Tracking SVN repositories in Git

Subversion recommends setting up your repositories in one of two ways:
  • branches/
    • projectA/
    • projectB/
    • projectC/
  • tags/
    • projectA/
    • projectB/
    • projectC/
  • trunk/
    • projectA/
    • projectB/
    • projectC/

If you have a Subversion repository that's laid out like this, importing into git couldn't be easier:
git svn clone http://path/to/svn -s
The -s means expect a standard layout. This will create a new directory named with the last part of the path, create a new .git repo inside it, and start sucking down the entire Subversion repository into the git repository.

... or, alternately, the other recommended layout for Subversion looks like this:

  • projectA/
    • branches/
    • tags/
    • trunk/
  • projectB/
    • branches/
    • tags/
    • trunk/
  • projectC/
    • branches/
    • tags/
    • trunk/
In this case, you would create 3 different git repositories, one for each project:
git svn clone http://path/to/svn/projectA -T trunk -t tags -b branches
git svn clone http://path/to/svn/projectB -T trunk -t tags -b branches
git svn clone http://path/to/svn/projectC -T trunk -t tags -b branches

You can then set these up as git submodules underneath a regular git repository.

Importing non-standard Subversion layouts

However, the Dojo toolkit repository is laid out like this:
  • branches/
    • dijit/
    • dojo/
    • dojox/
    • util/
  • dijit/
    • trunk/
  • dojo/
    • trunk/
  • dojox/
    • trunk/
  • tags/
    • dijit/
    • dojo/
    • dojox/
    • util/
  • util/
    • trunk/

(while there are other directories scattered around, this is where to find the code we want to track--none of the other modules are relevant, and there's a bunch of other tags and branches directories that are empty).

We want to normalize this directory structure, so that our other applications can depend upon the dijit, dojo, dojox, and util directories being available, whichever branch we want to check out. We want a tagged version to look the same as a branch (aside from changes to the code), and also the same layout as the trunk version. So we want to have a persistent "trunk" branch that contains the trunk versions of dijit, dojo, dojox, and util. But how?

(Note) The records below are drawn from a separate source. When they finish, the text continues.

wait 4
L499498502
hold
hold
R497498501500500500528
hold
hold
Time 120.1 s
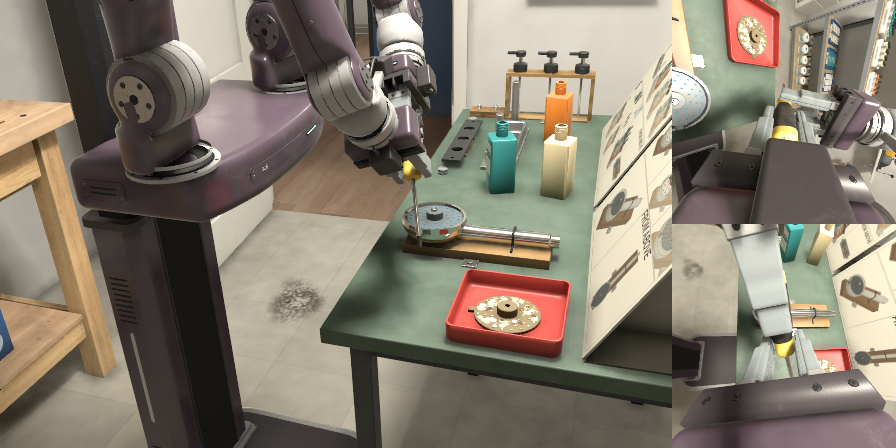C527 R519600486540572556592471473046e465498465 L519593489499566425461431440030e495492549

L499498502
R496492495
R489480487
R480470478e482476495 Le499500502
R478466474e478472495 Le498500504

There are several steps to get there:

  1. Create the repository
  2. Import the individual modules
  3. Create the trunk branch, with modules as a subtree
  4. Import the branches and tags
  5. Set up module branches to keep up to date with the original repository
  6. Update trunk branch

Create the repository

git svn is the main tool to track changes between a git repository and an svn repository. The main git svn command lets you create a new repository using init or clone, fetch, commit, and rebase changes to and from the remote place. While you can use a wild card in the paths for branches and tags, you cannot use it for the trunk. So we're going to set up one svn remote to collect all the tags and branches, and then separate svn remotes to grab the trunks out of each module. To do this for dojo:

git svn init http://svn.dojotoolkit.org/src -t tags -b branches

... then edit the .git/config to add the other remotes:

[svn-remote "svn"]
url = http://svn.dojotoolkit.org/src
branches = branches/*:refs/remotes/*
tags = tags/*:refs/remotes/tags/*
[svn-remote "dojo"]
url = http://svn.dojotoolkit.org/src
fetch = dojo/trunk:refs/remotes/dojo-trunk
[svn-remote "dijit"]
url = http://svn.dojotoolkit.org/src
fetch = dijit/trunk:refs/remotes/dijit-trunk
[svn-remote "dojox"]
url = http://svn.dojotoolkit.org/src
fetch = dojox/trunk:refs/remotes/dojox-trunk
[svn-remote "util"]
url = http://svn.dojotoolkit.org/src
fetch = util/trunk:refs/remotes/util-trunk

Note that we gave each module a unique svn-remote name, and adjusted the fetch config parameter. The left side of the parameter (e.g. dojo/trunk) is the path in the remote svn repository to pull down. The right site is the name you'll use when loading this branch: dojo-trunk.

Import individual modules

Now that we have our layout set up, we need to fetch the data. Now one thing to note: this layout is very time-consuming to download. If you download an entire Subversion repository at once, git svn essentially parses each commit and drops it in the right place. However, if you're only getting part of a repository (which we have to do to be able to get these 4 modules where we want them), git svn will parse through the entire history of each particular branch, one at a time. So when we have 80 some branches, each with a history of thousands of commits, it's going to take a VERY long time.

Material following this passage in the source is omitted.